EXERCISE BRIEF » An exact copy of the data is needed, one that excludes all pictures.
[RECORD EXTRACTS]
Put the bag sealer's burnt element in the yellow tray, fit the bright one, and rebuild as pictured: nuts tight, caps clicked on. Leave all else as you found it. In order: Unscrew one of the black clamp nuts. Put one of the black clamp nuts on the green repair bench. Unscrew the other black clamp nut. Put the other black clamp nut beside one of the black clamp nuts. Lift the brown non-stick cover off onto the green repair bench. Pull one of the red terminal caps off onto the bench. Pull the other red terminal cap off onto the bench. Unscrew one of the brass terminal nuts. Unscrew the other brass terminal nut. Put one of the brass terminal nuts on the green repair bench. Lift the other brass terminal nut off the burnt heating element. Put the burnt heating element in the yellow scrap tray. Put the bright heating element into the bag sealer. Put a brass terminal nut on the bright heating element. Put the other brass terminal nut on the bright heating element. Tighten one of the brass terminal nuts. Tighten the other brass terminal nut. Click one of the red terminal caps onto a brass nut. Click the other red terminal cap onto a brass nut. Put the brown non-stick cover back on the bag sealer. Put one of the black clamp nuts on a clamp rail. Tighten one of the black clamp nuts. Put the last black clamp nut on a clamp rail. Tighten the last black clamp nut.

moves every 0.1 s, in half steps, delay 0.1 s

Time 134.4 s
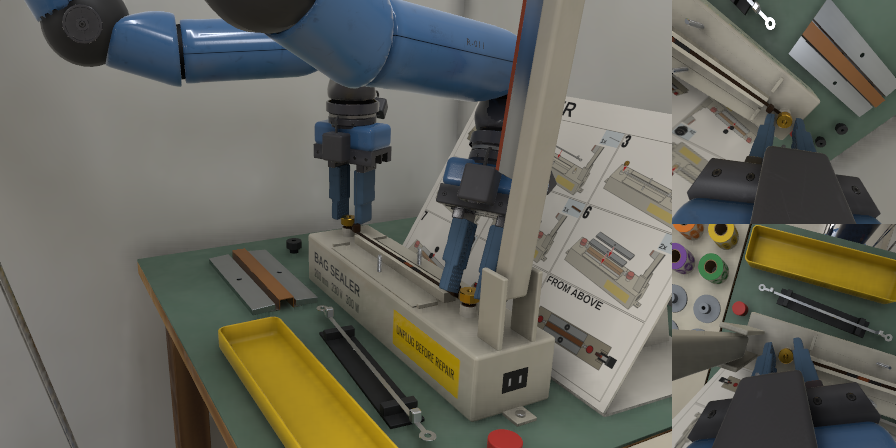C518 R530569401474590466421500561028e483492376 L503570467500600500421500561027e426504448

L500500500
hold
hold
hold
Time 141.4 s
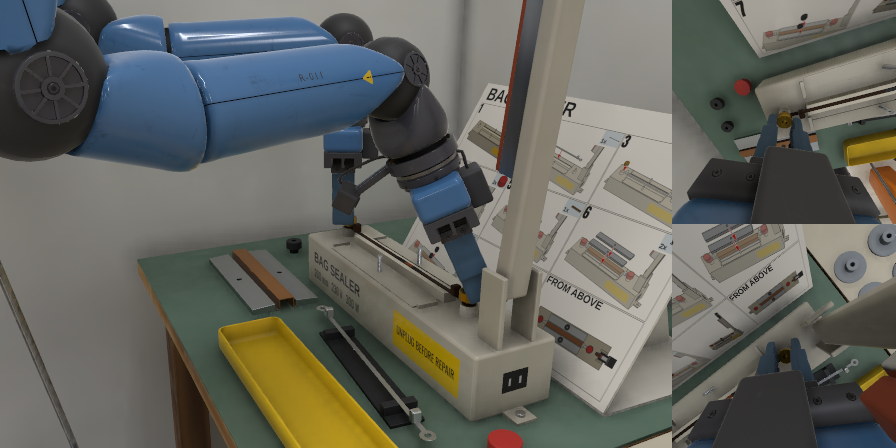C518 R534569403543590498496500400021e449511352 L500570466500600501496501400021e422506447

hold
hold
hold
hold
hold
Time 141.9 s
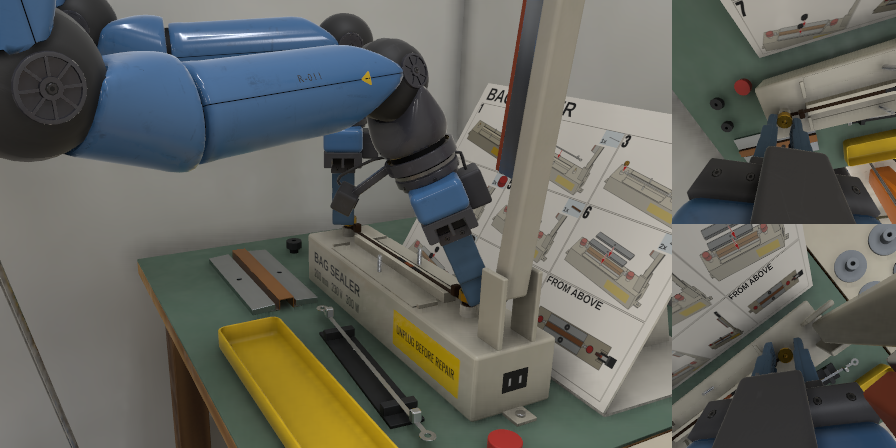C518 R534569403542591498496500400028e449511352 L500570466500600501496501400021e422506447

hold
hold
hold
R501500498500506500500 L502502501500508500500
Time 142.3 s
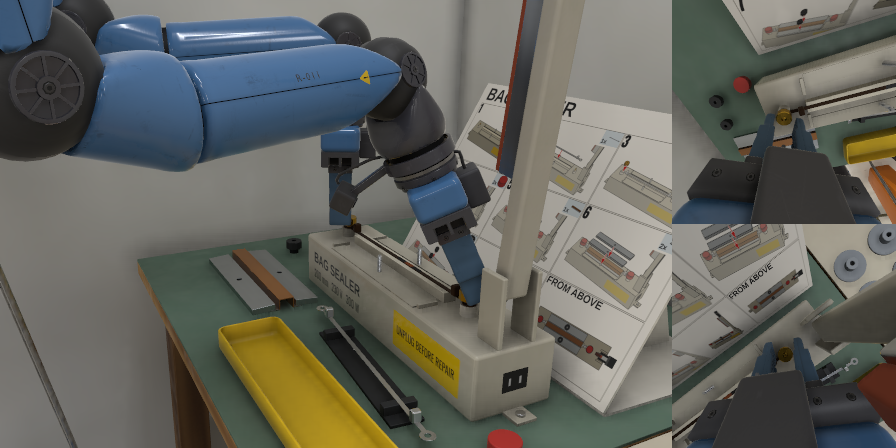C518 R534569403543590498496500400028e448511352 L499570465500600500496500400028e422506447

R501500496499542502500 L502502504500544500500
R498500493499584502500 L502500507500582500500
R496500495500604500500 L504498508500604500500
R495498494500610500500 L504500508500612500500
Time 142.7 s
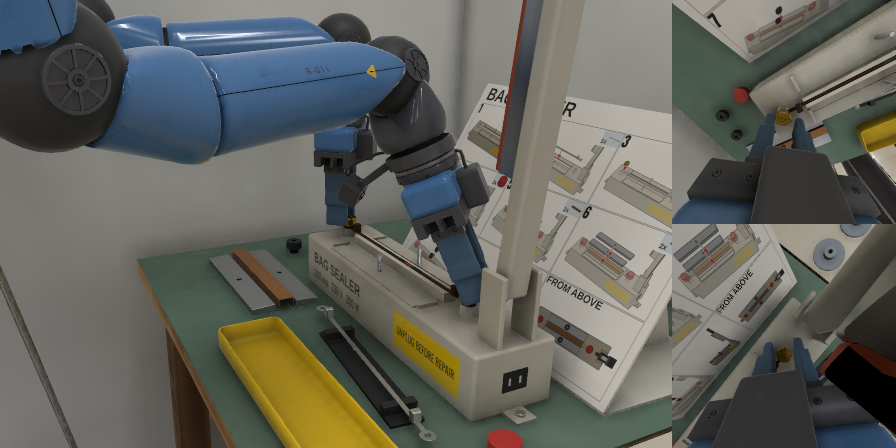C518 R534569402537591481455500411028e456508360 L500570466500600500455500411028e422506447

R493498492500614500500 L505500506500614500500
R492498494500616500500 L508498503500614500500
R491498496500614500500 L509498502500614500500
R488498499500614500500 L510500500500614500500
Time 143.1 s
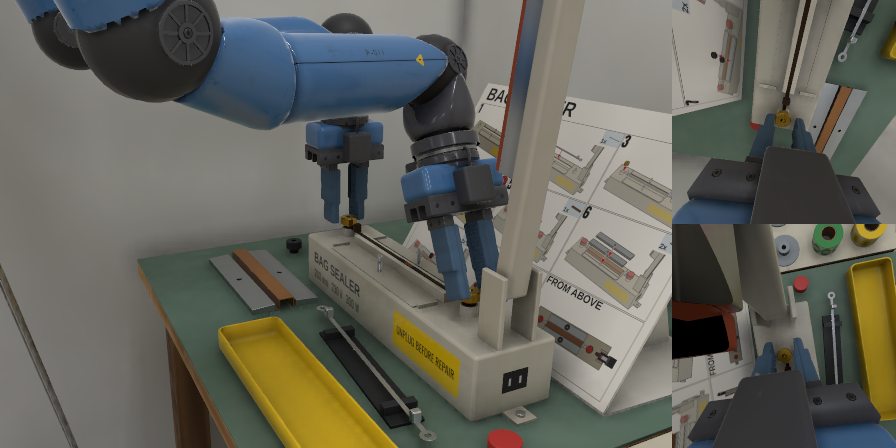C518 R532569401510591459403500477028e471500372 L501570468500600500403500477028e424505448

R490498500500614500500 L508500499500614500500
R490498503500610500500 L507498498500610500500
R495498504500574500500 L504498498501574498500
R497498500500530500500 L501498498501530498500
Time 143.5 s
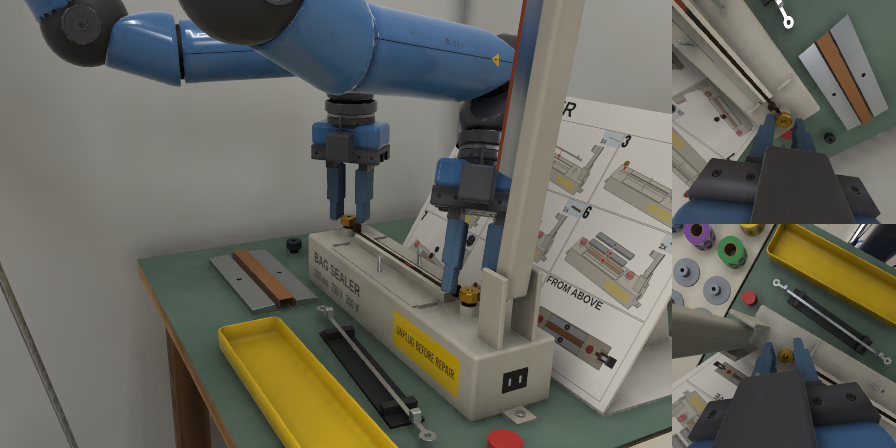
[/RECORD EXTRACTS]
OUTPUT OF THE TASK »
Put the bag sealer's burnt element in the yellow tray, fit the bright one, and rebuild as pictured: nuts tight, caps clicked on. Leave all else as you found it. In order: Unscrew one of the black clamp nuts. Put one of the black clamp nuts on the green repair bench. Unscrew the other black clamp nut. Put the other black clamp nut beside one of the black clamp nuts. Lift the brown non-stick cover off onto the green repair bench. Pull one of the red terminal caps off onto the bench. Pull the other red terminal cap off onto the bench. Unscrew one of the brass terminal nuts. Unscrew the other brass terminal nut. Put one of the brass terminal nuts on the green repair bench. Lift the other brass terminal nut off the burnt heating element. Put the burnt heating element in the yellow scrap tray. Put the bright heating element into the bag sealer. Put a brass terminal nut on the bright heating element. Put the other brass terminal nut on the bright heating element. Tighten one of the brass terminal nuts. Tighten the other brass terminal nut. Click one of the red terminal caps onto a brass nut. Click the other red terminal cap onto a brass nut. Put the brown non-stick cover back on the bag sealer. Put one of the black clamp nuts on a clamp rail. Tighten one of the black clamp nuts. Put the last black clamp nut on a clamp rail. Tighten the last black clamp nut.

moves every 0.1 s, in half steps, delay 0.1 s

Time 134.4 s
C518 R530569401474590466421500561028e483492376 L503570467500600500421500561027e426504448

L500500500
hold
hold
hold
Time 141.4 s
C518 R534569403543590498496500400021e449511352 L500570466500600501496501400021e422506447

hold
hold
hold
hold
hold
Time 141.9 s
C518 R534569403542591498496500400028e449511352 L500570466500600501496501400021e422506447

hold
hold
hold
R501500498500506500500 L502502501500508500500
Time 142.3 s
C518 R534569403543590498496500400028e448511352 L499570465500600500496500400028e422506447

R501500496499542502500 L502502504500544500500
R498500493499584502500 L502500507500582500500
R496500495500604500500 L504498508500604500500
R495498494500610500500 L504500508500612500500
Time 142.7 s
C518 R534569402537591481455500411028e456508360 L500570466500600500455500411028e422506447

R493498492500614500500 L505500506500614500500
R492498494500616500500 L508498503500614500500
R491498496500614500500 L509498502500614500500
R488498499500614500500 L510500500500614500500
Time 143.1 s
C518 R532569401510591459403500477028e471500372 L501570468500600500403500477028e424505448

R490498500500614500500 L508500499500614500500
R490498503500610500500 L507498498500610500500
R495498504500574500500 L504498498501574498500
R497498500500530500500 L501498498501530498500
Time 143.5 s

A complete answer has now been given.